Orlov's mole

Scientific classification
- Kingdom: Animalia
- Phylum: Chordata
- Class: Mammalia
- Order: Eulipotyphla
- Family: Talpidae
- Genus: Euroscaptor
- Species: E. orlovi
- Binomial name: Euroscaptor orlovi Zemlemerova, Bannikova, Lebedev, Rozhnov, & Abramov, 2016

= Orlov's mole =

- Genus: Euroscaptor
- Species: orlovi
- Authority: Zemlemerova, Bannikova, Lebedev, Rozhnov, & Abramov, 2016

Species of mole

Orlov's mole (Euroscaptor orlovi) is a species of mammal in the family Talpidae. It is known from northern Vietnam, southern China, and possibly Laos. It was named after Russian zoologist Nikolai L. Orlov of the Russian Academy of Sciences.

== Taxonomy ==
E. orlovi and its sister species, Kuznetsov's mole (E. kuznetsovi) were formerly considered populations of the long-nosed mole (E. longirostris), but a 2016 study found sufficient genetic divergence to split the populations as distinct species.

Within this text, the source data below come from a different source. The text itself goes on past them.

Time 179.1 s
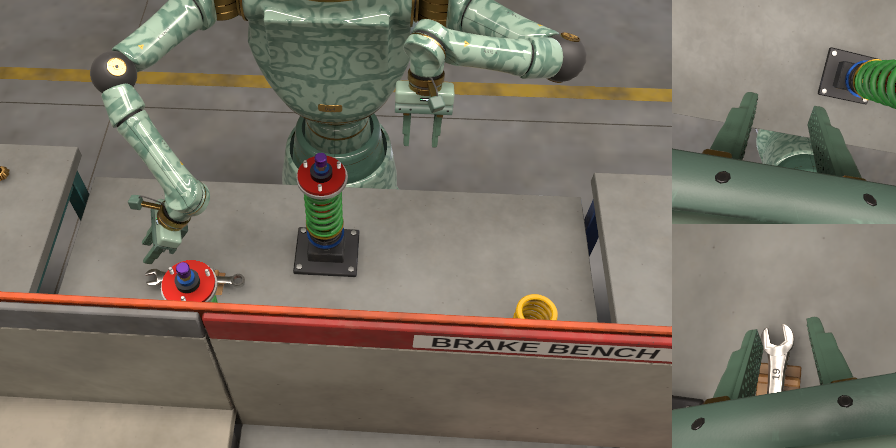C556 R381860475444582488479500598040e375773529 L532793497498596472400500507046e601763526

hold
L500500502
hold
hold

The Red River likely serves as the geographical barrier separating E. orlovi from E. kuznetsovi.

== Distribution ==
It is known from Lào Cai Province in northern Vietnam and Yunnan in southern China. However, it may have a wider distribution in the highlands of northern Laos and in areas of northwestern Vietnam west of the Red River.

== Description ==
It is a large-sized mole comparable in size to E. longirostris. It can be distinguished by its long, club-shaped tail as well as its small, light-built skull with a narrow rostrum compared to E. kuznetsovi. It has shorter toothrows than E. longirostris.